Surface Plasmon Resonance Imaging Measurements of the Inhibition of Shiga-like Toxin by Synthetic Multivalent Inhibitors

Abstract

A variety of new methodologies to pattern biomolecules on surfaces and to detect binding events are currently being developed for high-throughput assay applications. Carbohydrates serve as attachment sites for toxins, bacteria, and viruses. Immobilized carbohydrate units can thus be used to directly detect these agents or as a platform for inhibitor assessment. In this work, modified glycosides were patterned on gold surfaces to monitor the binding of the homopentameric B₅ cell-recognition subunit of the Shiga-like toxin (SLT). Binding was detected with the label-free method of surface plasmon resonance (SPR) imaging.
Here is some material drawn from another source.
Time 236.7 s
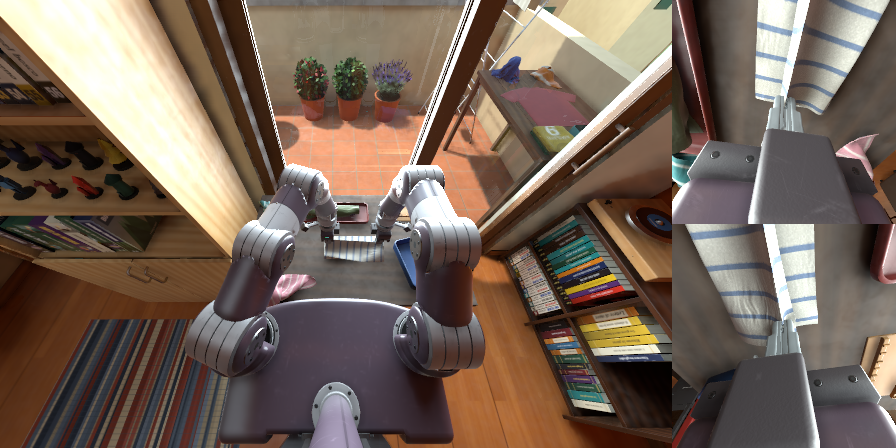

Two synthetic multivalent inhibitors were used in order to effect inhibitory binding, and SPR imaging is presented as a simple alternative to ELISA for the study of toxin inhibition. In contrast to existing methods for the study of carbohydrate−protein interactions, in particular ELISA, the use of micropatterned sensor surfaces is shown to be advantageous due to a decrease in complications and manual labor from numerous blocking, washing, and labeling steps. Carbohydrate receptor density on the sensor surface was optimized in order to effect the maximum binding of the SLT. The IC₅₀ values determined were in the low-nanomolar range for each of the two inhibitors studied.